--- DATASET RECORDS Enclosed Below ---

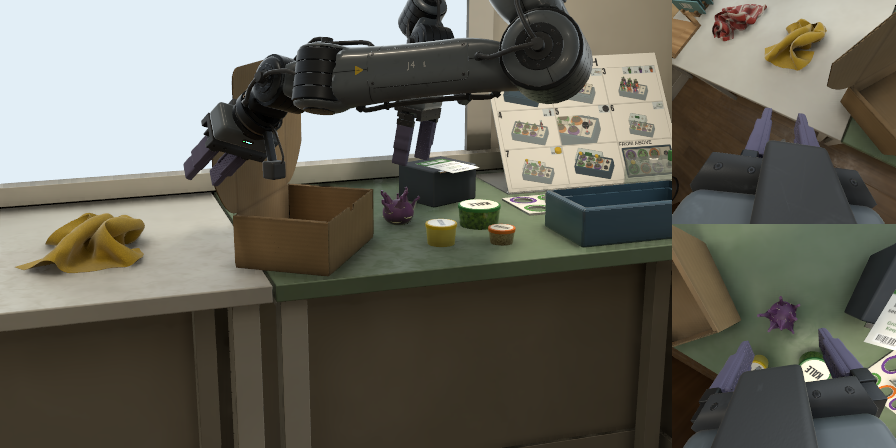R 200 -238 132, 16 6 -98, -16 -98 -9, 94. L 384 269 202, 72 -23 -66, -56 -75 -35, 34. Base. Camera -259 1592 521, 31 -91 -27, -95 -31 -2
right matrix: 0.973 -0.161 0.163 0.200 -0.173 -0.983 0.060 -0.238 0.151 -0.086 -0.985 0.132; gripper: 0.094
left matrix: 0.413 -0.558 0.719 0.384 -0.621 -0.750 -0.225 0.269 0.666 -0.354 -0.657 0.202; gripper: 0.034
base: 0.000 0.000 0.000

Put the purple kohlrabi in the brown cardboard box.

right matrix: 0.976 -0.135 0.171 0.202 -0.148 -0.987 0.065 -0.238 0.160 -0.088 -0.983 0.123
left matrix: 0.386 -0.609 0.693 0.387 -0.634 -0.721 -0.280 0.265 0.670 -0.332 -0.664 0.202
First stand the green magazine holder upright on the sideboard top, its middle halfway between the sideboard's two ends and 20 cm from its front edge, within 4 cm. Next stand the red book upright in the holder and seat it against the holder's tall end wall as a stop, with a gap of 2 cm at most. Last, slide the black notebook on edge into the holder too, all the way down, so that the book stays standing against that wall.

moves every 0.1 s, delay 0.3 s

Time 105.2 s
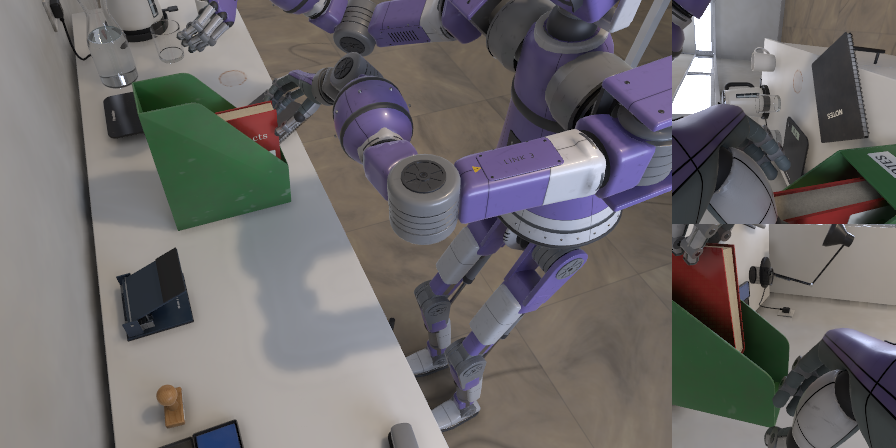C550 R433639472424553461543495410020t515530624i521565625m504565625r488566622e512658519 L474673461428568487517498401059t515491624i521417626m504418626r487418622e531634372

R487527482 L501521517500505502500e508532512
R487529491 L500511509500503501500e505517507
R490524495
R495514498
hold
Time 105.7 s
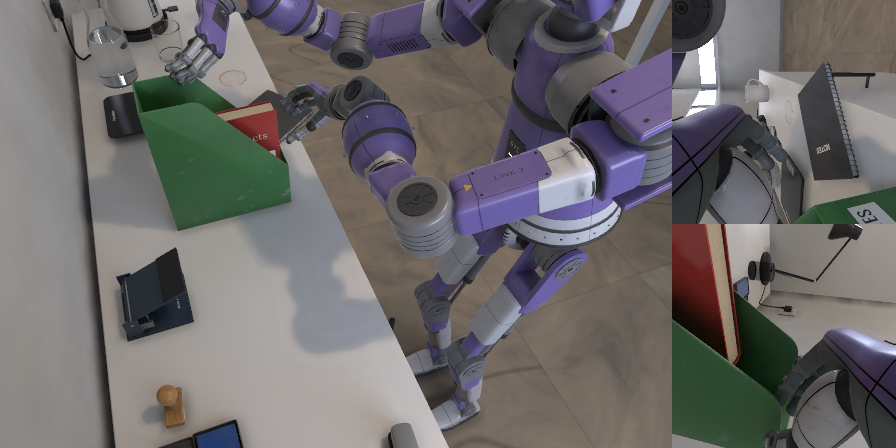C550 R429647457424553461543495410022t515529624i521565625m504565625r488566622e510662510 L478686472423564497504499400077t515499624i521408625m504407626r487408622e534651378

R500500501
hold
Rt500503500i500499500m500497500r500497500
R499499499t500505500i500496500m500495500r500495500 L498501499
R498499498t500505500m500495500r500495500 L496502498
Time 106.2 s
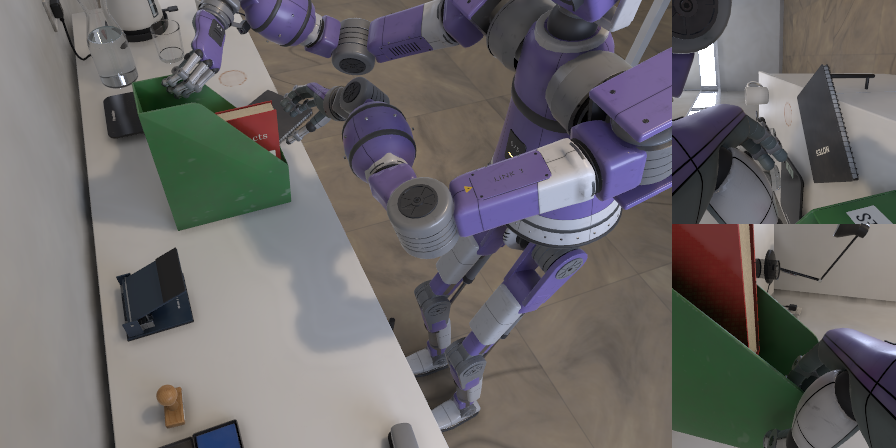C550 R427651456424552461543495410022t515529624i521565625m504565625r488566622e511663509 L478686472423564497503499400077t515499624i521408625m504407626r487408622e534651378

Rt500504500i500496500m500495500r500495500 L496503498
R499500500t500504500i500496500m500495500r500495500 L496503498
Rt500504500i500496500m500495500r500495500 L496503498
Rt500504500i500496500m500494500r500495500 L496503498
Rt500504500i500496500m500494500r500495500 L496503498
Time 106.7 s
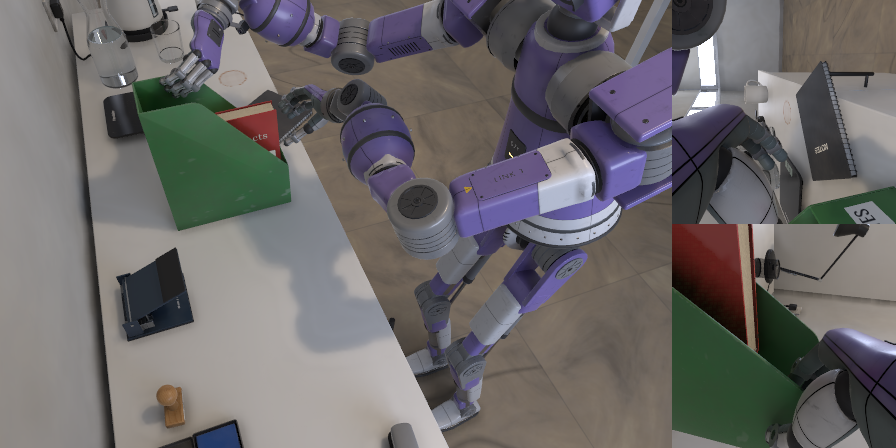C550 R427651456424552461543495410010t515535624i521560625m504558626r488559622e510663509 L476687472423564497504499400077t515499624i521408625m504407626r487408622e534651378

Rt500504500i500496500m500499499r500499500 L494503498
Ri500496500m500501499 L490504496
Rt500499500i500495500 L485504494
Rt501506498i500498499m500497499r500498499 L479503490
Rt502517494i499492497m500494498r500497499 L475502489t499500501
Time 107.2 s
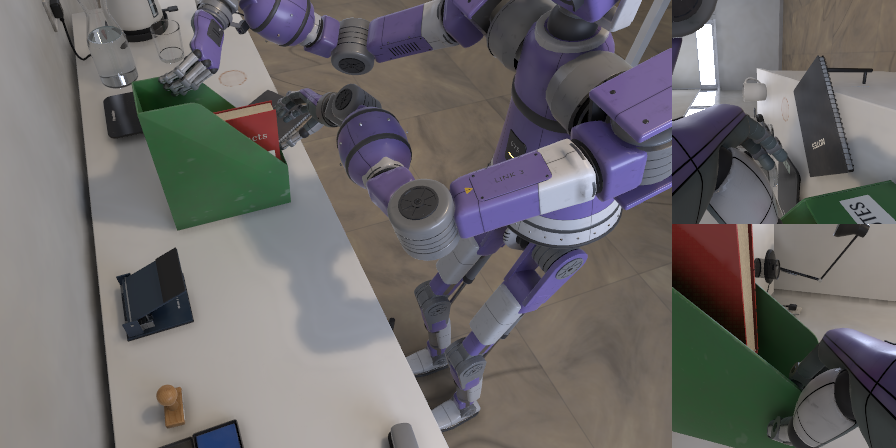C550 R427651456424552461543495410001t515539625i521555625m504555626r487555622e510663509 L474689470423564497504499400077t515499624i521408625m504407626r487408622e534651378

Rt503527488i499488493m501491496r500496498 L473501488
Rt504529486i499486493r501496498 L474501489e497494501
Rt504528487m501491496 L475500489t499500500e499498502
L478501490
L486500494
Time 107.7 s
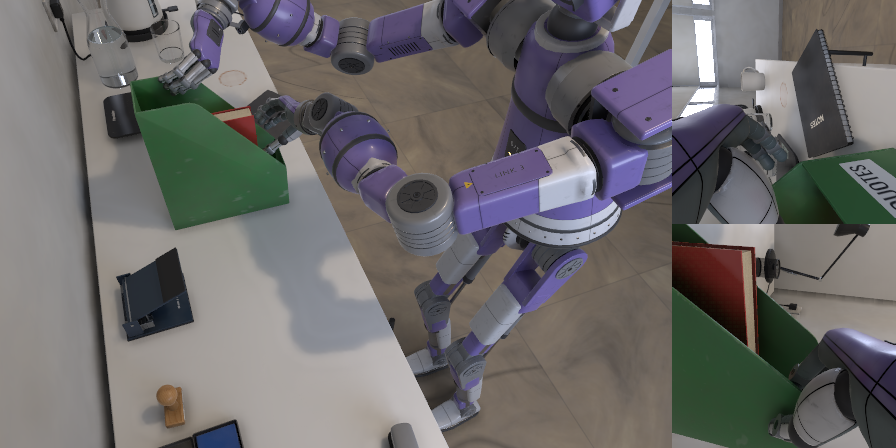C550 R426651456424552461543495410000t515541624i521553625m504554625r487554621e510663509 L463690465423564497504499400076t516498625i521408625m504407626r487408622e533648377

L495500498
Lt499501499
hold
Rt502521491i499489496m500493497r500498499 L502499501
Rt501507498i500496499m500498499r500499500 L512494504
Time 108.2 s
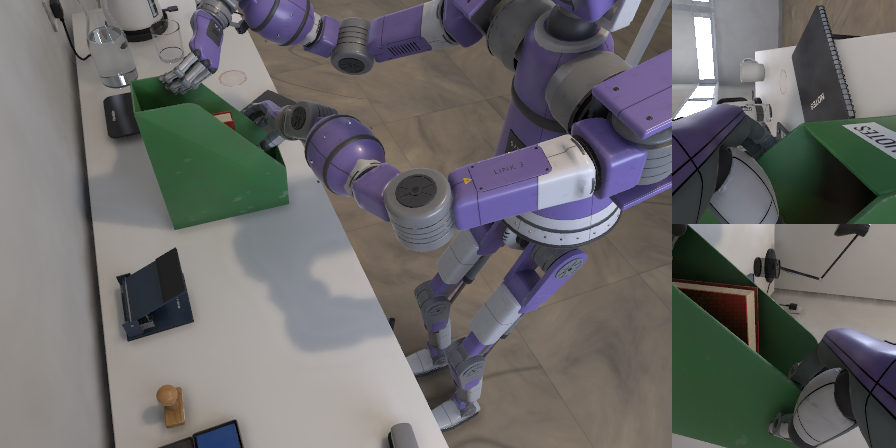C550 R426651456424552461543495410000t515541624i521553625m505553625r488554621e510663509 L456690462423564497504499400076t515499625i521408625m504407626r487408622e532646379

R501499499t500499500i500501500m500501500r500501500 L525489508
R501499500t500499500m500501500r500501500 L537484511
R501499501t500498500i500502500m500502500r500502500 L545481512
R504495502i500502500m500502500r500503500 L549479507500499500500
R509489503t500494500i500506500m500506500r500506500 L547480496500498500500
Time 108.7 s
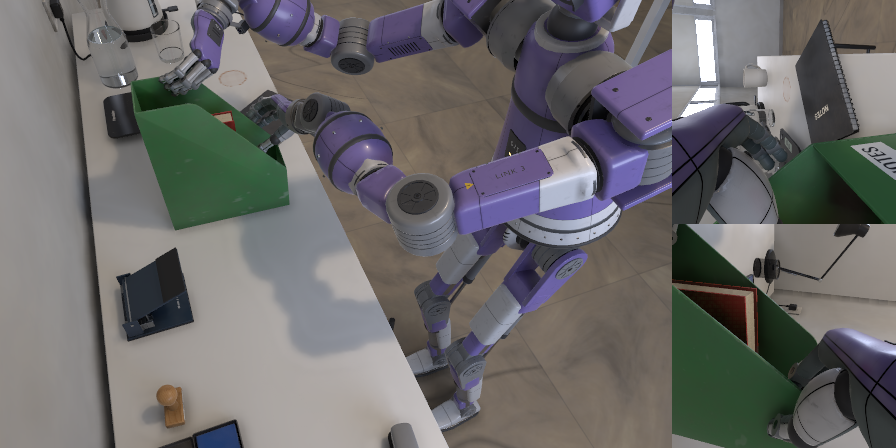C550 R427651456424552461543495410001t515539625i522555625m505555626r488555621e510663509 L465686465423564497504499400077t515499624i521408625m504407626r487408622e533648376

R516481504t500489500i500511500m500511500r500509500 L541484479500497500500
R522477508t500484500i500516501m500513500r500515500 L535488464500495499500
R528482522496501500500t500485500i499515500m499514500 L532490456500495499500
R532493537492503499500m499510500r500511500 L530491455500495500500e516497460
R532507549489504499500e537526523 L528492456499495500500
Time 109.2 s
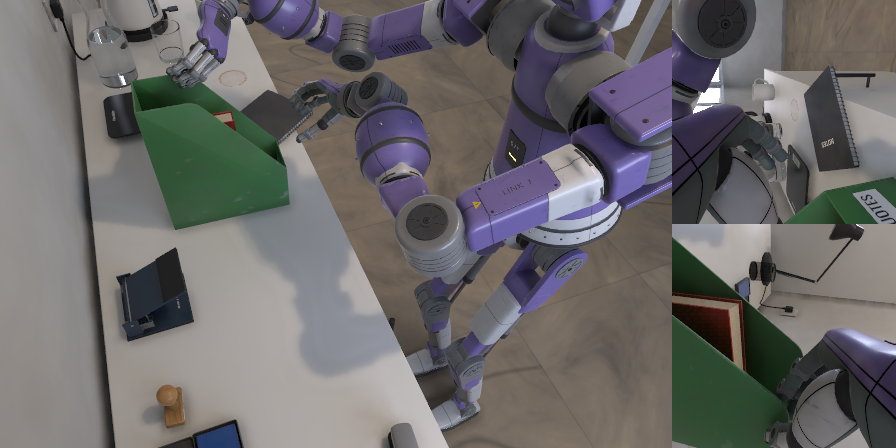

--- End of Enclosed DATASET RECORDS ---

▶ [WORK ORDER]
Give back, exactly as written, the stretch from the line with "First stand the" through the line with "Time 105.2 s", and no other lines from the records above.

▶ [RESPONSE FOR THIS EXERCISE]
First stand the green magazine holder upright on the sideboard top, its middle halfway between the sideboard's two ends and 20 cm from its front edge, within 4 cm. Next stand the red book upright in the holder and seat it against the holder's tall end wall as a stop, with a gap of 2 cm at most. Last, slide the black notebook on edge into the holder too, all the way down, so that the book stays standing against that wall.

moves every 0.1 s, delay 0.3 s

Time 105.2 s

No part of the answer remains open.